If a large number of interactions influence the affinity of the NTD, individual mutations should have relatively small effects. To further test the assumptions of our model, we also evaluated double mutants of the above residues. The affinities of the tested double mutants were lower than the affinities of the respective single mutants, further supporting the predictions of our model.

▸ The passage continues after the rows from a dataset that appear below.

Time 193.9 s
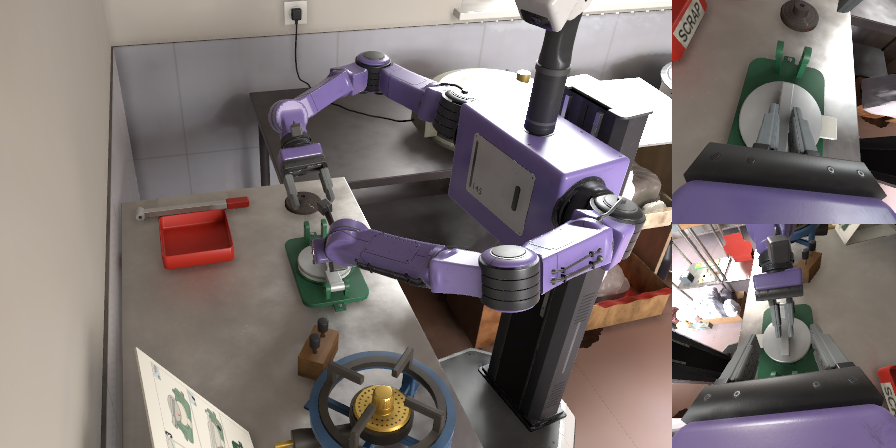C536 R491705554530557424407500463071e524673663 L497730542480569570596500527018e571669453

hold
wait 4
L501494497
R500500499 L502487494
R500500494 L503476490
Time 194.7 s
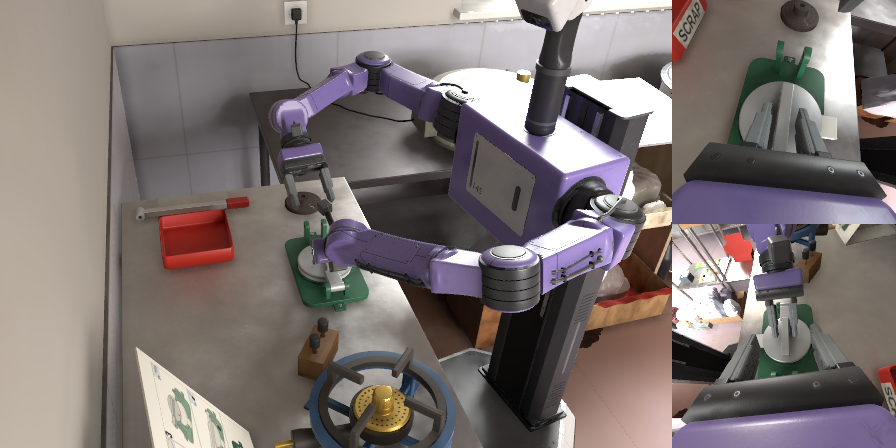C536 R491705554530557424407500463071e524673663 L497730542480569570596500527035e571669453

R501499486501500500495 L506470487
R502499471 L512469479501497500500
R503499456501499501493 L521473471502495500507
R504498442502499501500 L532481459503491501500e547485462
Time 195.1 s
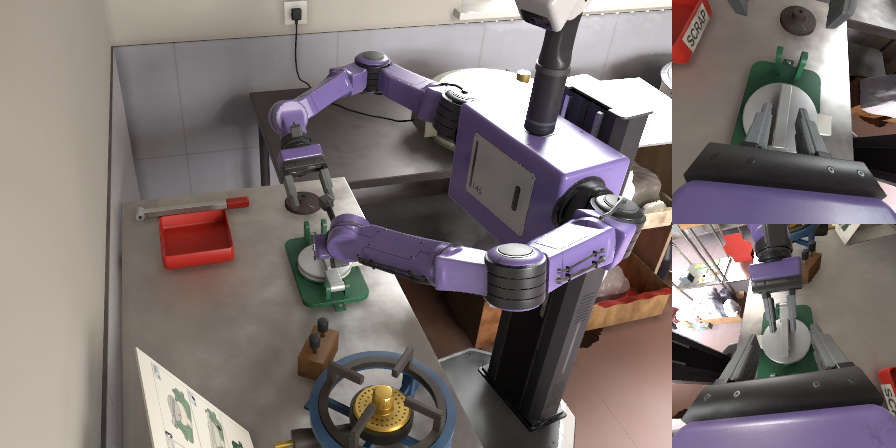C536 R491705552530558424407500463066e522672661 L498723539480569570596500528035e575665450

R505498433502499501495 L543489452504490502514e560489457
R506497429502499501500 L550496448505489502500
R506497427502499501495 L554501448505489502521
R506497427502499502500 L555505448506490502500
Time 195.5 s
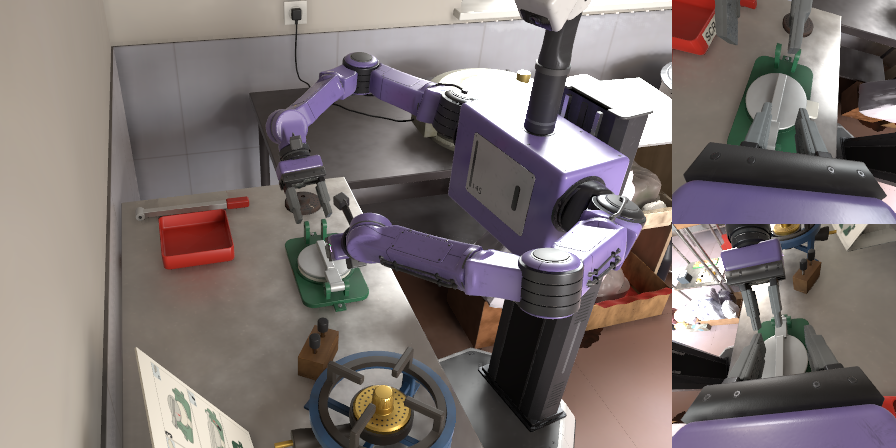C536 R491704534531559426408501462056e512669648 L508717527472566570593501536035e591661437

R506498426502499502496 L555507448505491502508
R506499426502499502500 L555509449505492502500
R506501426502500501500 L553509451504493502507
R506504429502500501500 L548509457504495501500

The results described above are consistent with prior mutagenesis data obtained for beta- and gammacoronavirus NTDs. In IBV, residues equivalent to positions 61, 63, and 77 in NL63 were experimentally demonstrated to participate in the nucleic acid interaction (37), and the residue equivalent to position 61 is involved in nucleic acid binding by OC43 (38). Further, residues at positions equivalent to positions 59 and 75 (39), and 77 of NL63 (33), are important for nucleic acid binding by MHV. Structural analysis of OC43 NTD complexes with nucleotides and mutagenesis data (35) revealed the importance of residues equivalent to positions 75, 77, and 116 of NL63. Collectively, the close agreement of mutagenesis data obtained for NTDs from different coronaviruses suggests that despite their marked differences in primary structure, the overall modes of alpha-, beta-, and gammacoronavirus NTD binding to nucleic acid are comparable.

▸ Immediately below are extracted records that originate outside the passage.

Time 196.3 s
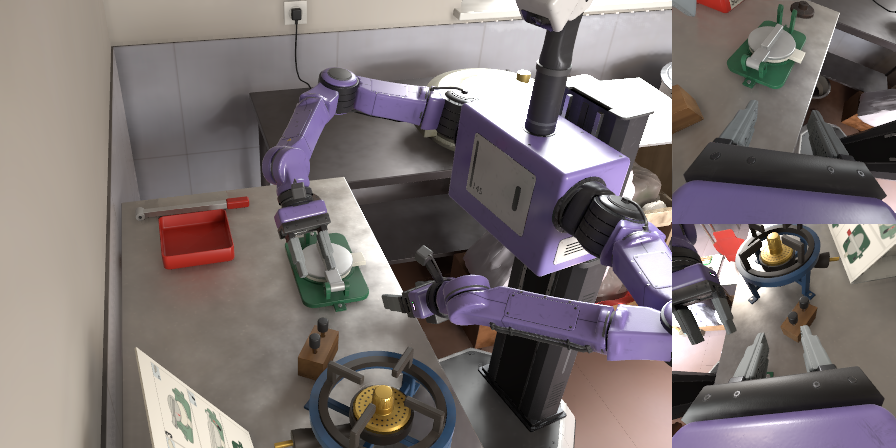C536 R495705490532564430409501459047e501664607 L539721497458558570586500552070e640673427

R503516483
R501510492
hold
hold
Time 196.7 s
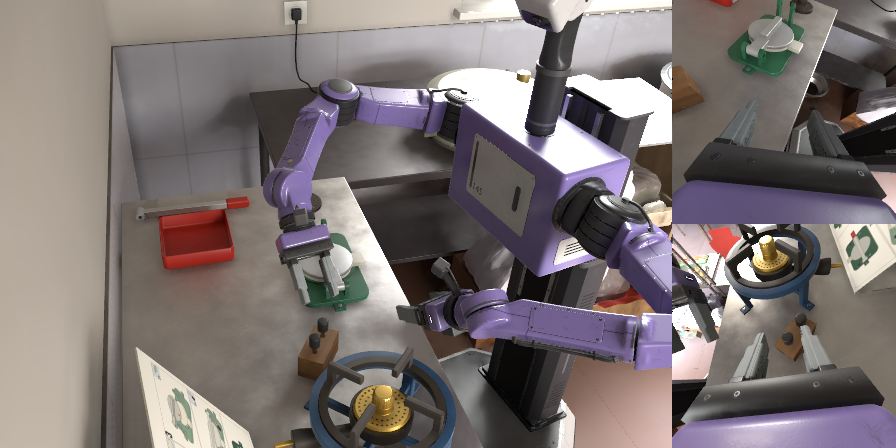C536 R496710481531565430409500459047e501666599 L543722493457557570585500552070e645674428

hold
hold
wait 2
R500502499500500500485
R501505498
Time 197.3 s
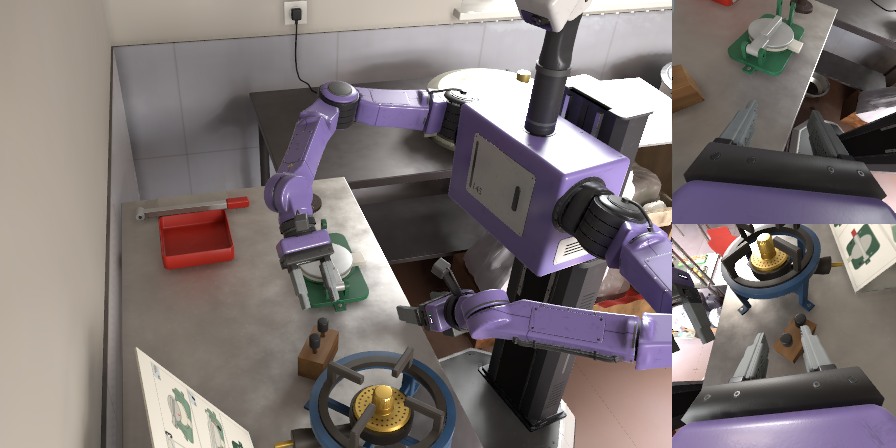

Although our model depicts how nucleic acid interacts with the NTD, the overall interaction of N protein with nucleic acid is likely to be much more complex. Along these lines, previous work showed that intrinsically disordered regions within N protein and its CTD significantly contribute to affinity. We have not systematically studied these phenomena, but we did observe that N protein copurifies with nucleic acid that is hard to remove, in contrast to the NTD, from which nucleic acid easily dissociates during purification (data not shown). Moreover, the disordered and ordered regions are involved in self-assembly of the N protein/RNA complex into higher-order quaternary structures, which cannot be accounted for by our characterization of isolated domains. Although the entire interaction remains poorly understood, several explanatory models have been proposed. For a recent review, we direct the reader to the comprehensive work of Chang and collaborators (31).

Crystal structure of the CTD of HCoV-NL63 nucleocapsid protein.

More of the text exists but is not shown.